Reframe the loop so it never relies on iterator state across
unlock/relock.  Under conn_list_lock held for read, pick the first
connection whose ->shutdown() has not yet been issued by this path,
pin it by taking an extra reference, record that fact on the
connection and mark it EXITING while still inside the locked walk,
then drop the lock.  Then call ->shutdown() outside the lock, drop
the pin (freeing the connection if the handler already released its
reference), and restart from the top.

Use a new per-connection flag, conn->stop_called, as the "shutdown
issued from stop_sessions()" marker rather than reusing the status
state.  ksmbd_conn_set_exiting() is also invoked by
ksmbd_sessions_deregister() on sibling channels of a multichannel
session without issuing a transport shutdown, so treating
KSMBD_SESS_EXITING as "already handled here" would skip connections
that still need shutdown() to wake their handler out of recv(),
leaving the outer retry waiting indefinitely for the hash to drain.
stop_sessions() is serialised by init_lock in
ksmbd_conn_transport_destroy(), so writing stop_called under the
read lock has no other writer.

Set EXITING inside the locked walk so the selection, the stop_called
marker, and the status transition all happen together, and guard
against regressing a connection that has already advanced to
KSMBD_SESS_RELEASING on its own (for example, if the handler exited
its receive loop for an unrelated reason between teardown steps).

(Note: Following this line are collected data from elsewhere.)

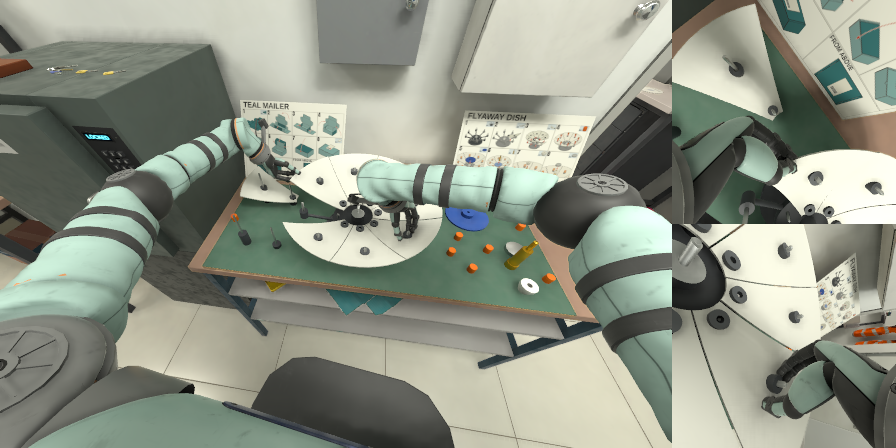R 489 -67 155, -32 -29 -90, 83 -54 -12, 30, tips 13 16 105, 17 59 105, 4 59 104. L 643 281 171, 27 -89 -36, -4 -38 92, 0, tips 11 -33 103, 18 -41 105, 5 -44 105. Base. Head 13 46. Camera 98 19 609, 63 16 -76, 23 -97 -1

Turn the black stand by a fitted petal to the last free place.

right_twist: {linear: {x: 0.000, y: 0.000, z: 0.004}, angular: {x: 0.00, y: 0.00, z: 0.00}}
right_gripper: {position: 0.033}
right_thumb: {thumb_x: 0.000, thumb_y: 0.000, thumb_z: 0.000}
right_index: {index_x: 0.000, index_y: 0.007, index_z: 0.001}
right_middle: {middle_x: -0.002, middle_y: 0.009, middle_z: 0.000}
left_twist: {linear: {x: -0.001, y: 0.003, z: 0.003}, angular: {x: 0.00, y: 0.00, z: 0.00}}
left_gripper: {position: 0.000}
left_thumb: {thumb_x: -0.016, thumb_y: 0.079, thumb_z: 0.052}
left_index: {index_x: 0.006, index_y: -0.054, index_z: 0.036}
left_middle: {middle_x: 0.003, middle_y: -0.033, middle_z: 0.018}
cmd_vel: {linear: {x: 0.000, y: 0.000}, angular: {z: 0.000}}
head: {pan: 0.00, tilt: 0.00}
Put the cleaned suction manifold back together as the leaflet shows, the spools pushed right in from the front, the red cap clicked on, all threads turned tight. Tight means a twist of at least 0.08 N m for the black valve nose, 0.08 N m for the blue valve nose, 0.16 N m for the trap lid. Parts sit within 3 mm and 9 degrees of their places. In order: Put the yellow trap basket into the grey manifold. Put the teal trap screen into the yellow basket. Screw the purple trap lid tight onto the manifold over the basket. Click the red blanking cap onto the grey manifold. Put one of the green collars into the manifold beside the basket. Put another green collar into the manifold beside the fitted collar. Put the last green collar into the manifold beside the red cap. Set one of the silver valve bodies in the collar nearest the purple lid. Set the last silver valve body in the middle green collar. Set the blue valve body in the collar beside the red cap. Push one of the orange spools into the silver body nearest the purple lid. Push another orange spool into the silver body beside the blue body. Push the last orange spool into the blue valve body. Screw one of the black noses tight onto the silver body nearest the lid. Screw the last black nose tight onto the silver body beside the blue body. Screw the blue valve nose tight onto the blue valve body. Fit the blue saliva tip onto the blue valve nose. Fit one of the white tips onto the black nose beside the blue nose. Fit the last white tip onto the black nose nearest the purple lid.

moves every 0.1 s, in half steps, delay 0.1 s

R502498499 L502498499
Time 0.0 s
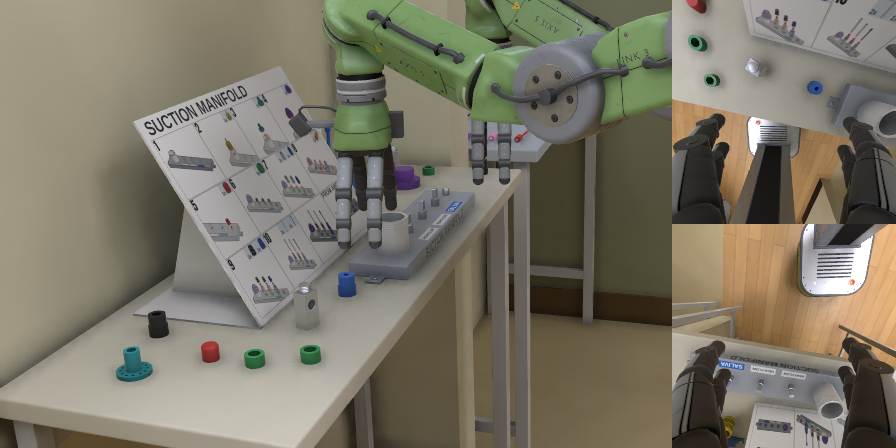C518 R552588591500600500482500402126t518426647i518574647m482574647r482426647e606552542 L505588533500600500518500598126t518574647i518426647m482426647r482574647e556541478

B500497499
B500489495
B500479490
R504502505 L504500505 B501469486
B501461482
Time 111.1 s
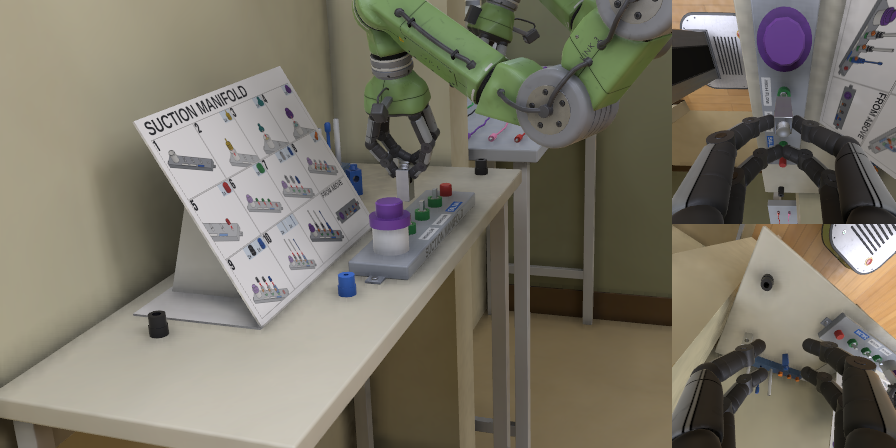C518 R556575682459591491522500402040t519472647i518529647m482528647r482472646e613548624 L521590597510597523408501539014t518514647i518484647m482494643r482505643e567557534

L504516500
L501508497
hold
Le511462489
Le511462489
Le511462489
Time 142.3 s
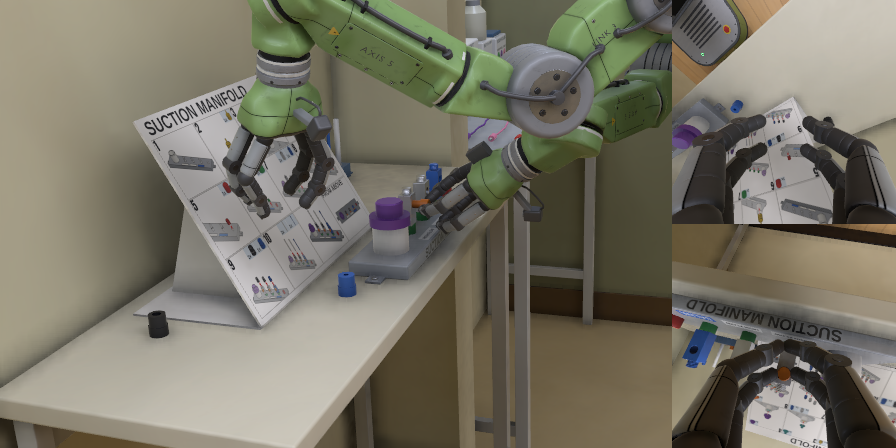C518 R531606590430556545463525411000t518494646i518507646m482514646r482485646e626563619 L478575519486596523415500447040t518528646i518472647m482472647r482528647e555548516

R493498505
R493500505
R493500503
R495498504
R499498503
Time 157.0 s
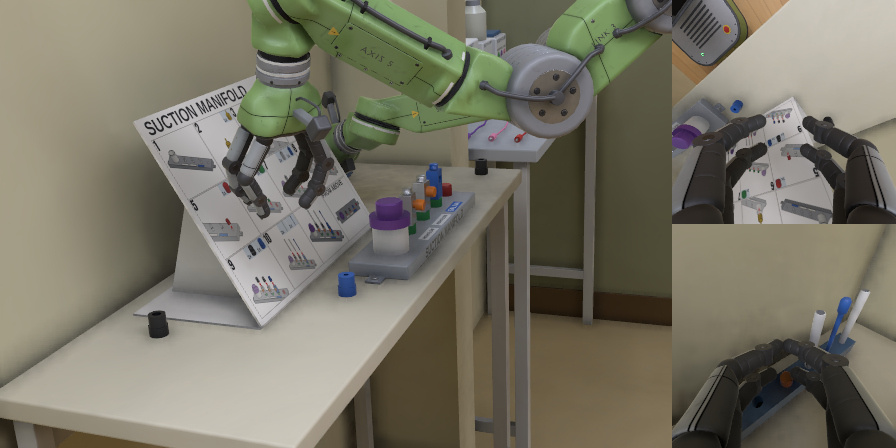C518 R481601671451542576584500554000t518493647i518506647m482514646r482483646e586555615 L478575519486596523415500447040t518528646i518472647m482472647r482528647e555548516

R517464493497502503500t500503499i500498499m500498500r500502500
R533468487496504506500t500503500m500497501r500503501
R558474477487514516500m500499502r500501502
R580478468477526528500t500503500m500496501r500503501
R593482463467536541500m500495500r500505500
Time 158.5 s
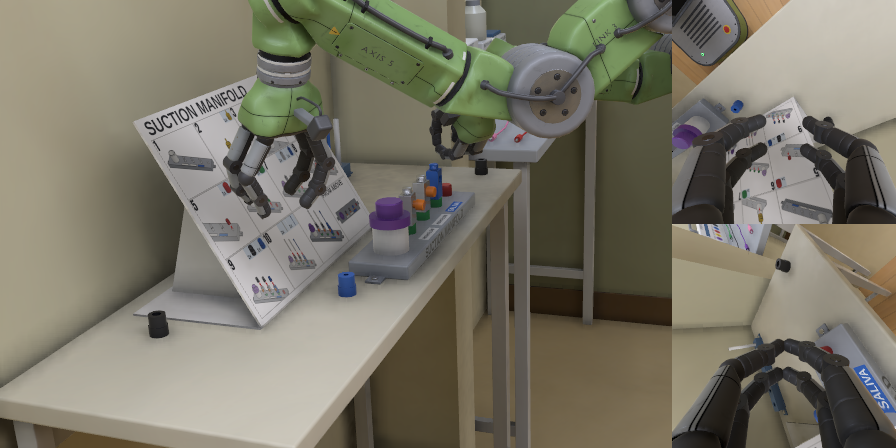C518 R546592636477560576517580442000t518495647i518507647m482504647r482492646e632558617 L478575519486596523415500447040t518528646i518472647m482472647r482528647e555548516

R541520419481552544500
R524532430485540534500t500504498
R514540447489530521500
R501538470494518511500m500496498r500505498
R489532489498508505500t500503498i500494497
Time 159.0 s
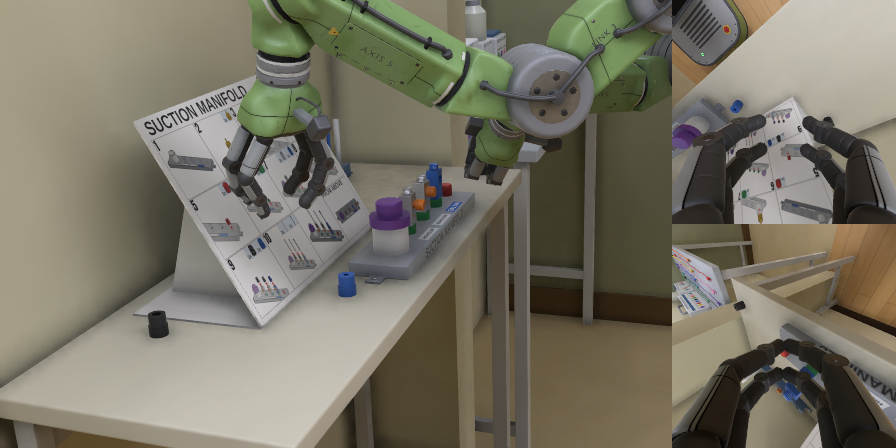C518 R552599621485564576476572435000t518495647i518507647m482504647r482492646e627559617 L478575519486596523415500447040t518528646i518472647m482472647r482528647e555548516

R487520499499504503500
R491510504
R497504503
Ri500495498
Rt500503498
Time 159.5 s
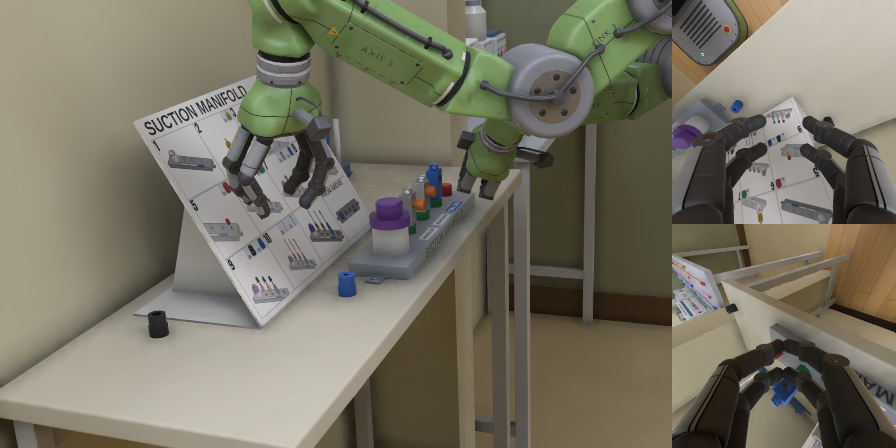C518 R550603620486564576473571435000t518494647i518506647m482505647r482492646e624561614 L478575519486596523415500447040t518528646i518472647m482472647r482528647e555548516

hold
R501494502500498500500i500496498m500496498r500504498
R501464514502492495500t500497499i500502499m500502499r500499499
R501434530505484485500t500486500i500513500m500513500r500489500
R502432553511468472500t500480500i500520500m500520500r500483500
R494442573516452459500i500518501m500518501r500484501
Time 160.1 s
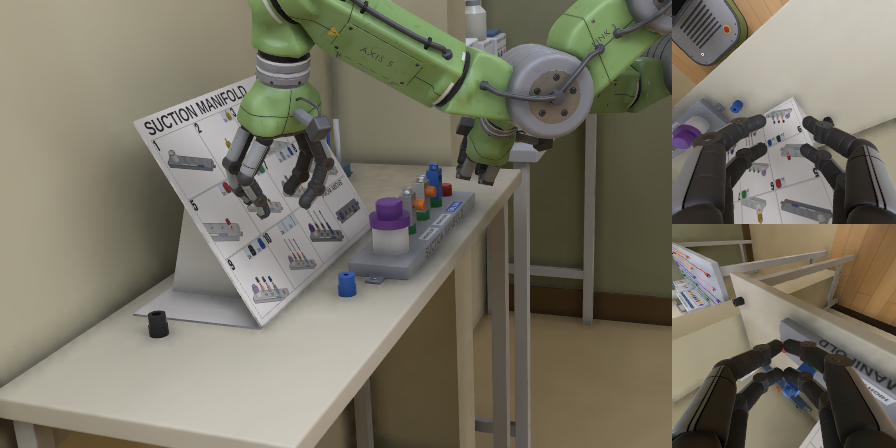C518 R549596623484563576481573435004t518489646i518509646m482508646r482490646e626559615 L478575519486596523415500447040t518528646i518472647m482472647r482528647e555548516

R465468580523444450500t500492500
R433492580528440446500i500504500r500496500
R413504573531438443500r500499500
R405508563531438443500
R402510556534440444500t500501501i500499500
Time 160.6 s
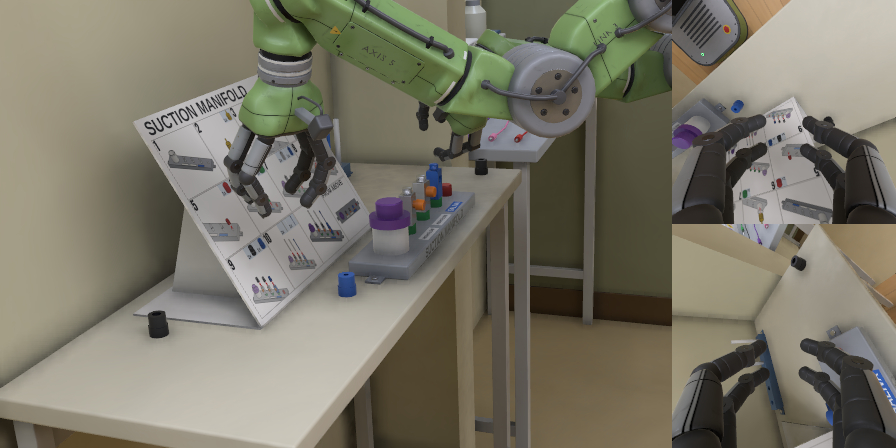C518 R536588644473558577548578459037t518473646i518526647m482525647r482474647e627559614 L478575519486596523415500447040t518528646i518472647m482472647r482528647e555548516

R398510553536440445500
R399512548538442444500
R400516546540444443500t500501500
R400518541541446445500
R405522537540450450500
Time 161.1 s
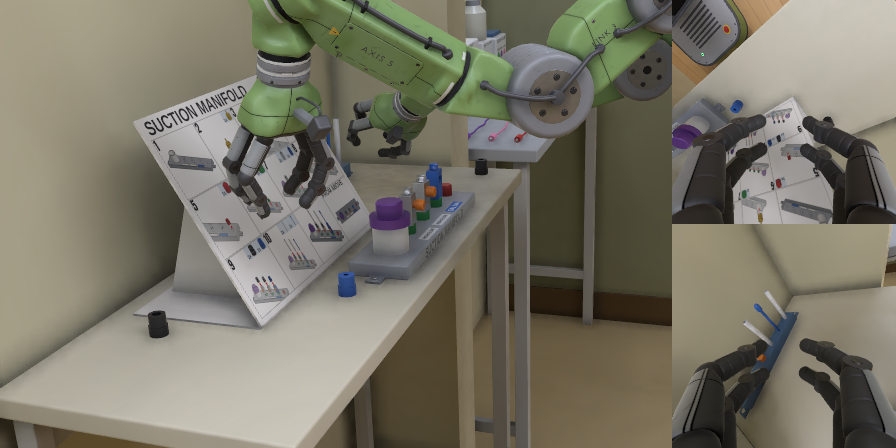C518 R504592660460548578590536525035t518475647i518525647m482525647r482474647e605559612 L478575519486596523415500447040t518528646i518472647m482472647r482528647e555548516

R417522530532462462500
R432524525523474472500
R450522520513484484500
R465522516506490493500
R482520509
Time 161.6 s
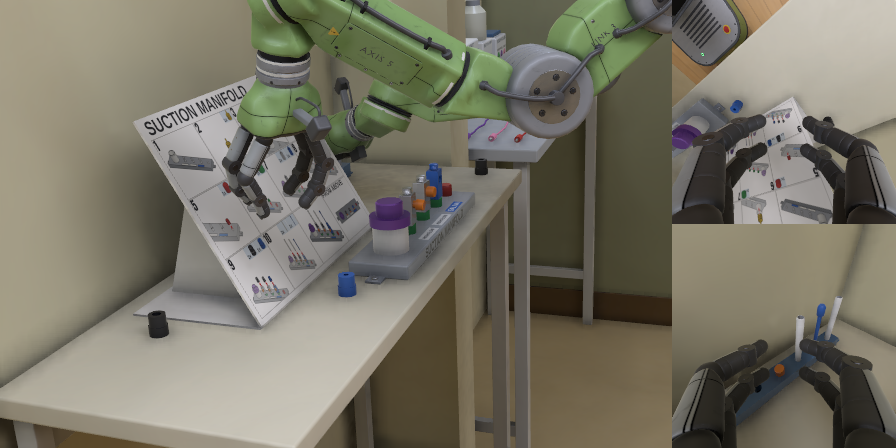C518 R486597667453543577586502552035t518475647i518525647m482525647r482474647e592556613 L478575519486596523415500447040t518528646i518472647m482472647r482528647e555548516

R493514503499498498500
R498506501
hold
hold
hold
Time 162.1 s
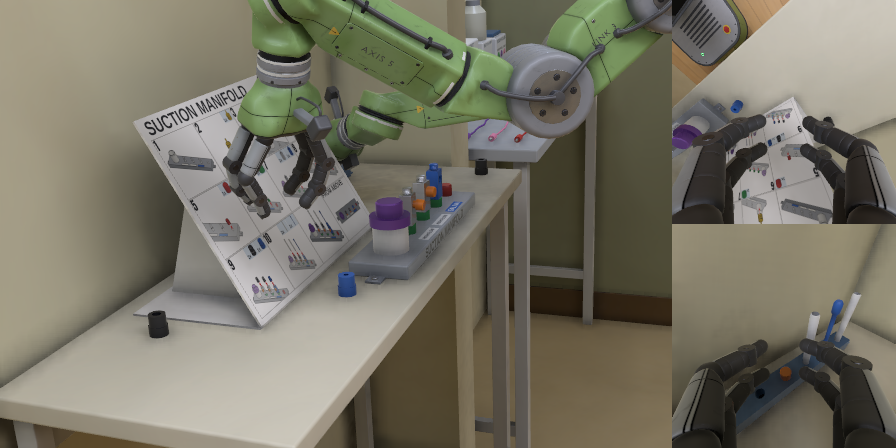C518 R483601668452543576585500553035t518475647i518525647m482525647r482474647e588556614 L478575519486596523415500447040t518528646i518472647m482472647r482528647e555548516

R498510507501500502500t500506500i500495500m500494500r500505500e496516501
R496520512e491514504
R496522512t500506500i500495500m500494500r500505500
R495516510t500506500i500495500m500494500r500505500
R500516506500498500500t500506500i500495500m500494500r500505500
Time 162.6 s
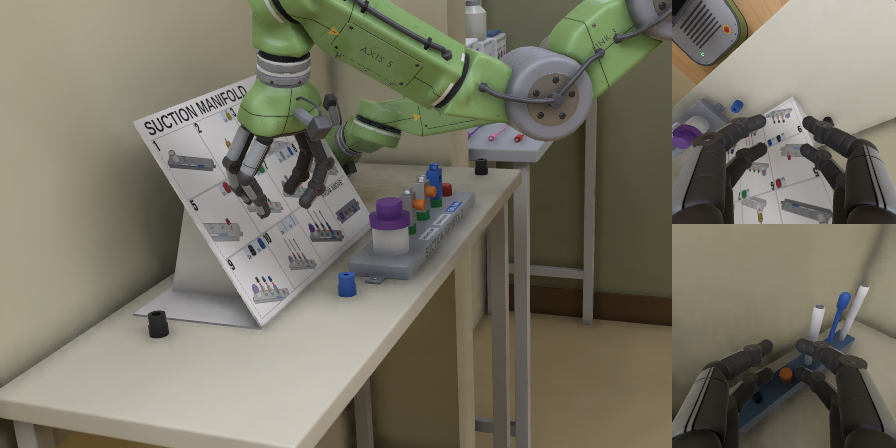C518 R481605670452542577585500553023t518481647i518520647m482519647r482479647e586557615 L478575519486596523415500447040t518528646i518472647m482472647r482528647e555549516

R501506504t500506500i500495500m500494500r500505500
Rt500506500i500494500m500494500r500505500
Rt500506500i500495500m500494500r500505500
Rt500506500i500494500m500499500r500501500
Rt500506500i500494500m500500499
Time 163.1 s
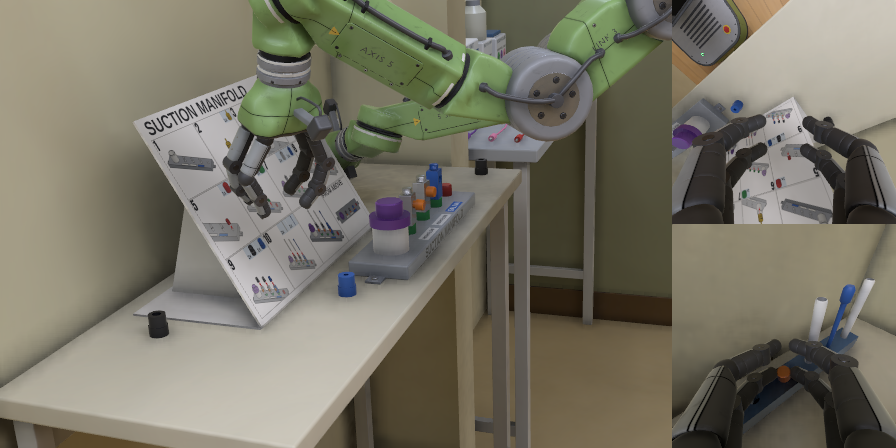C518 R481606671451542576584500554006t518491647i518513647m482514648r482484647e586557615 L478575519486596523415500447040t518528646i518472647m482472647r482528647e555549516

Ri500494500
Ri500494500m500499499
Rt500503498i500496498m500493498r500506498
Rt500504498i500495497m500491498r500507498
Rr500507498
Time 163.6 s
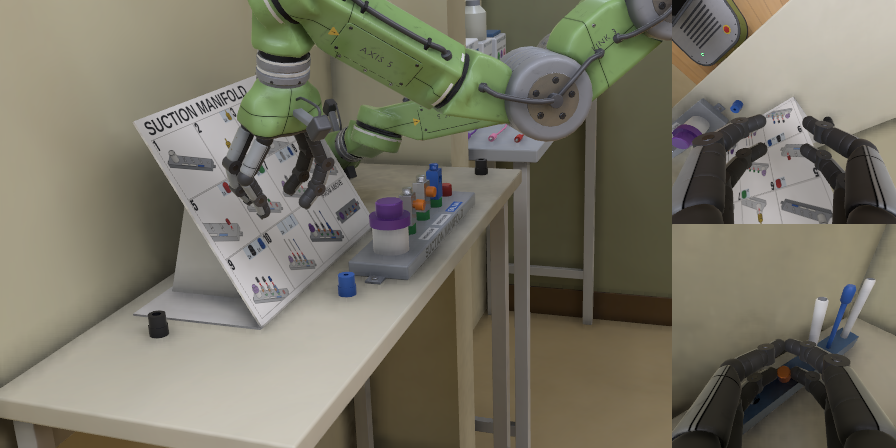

When the pin drop is the last put, release the transport and pair
ida_destroy(&target->async_ida) with the ida_init() done in
ksmbd_conn_alloc(), so stop_sessions() retiring a connection on its
own does not leak the xarray backing of the embedded async_ida.

The outer retry with msleep() is kept to wait for handler threads to
reach ksmbd_conn_free() and drain the hash.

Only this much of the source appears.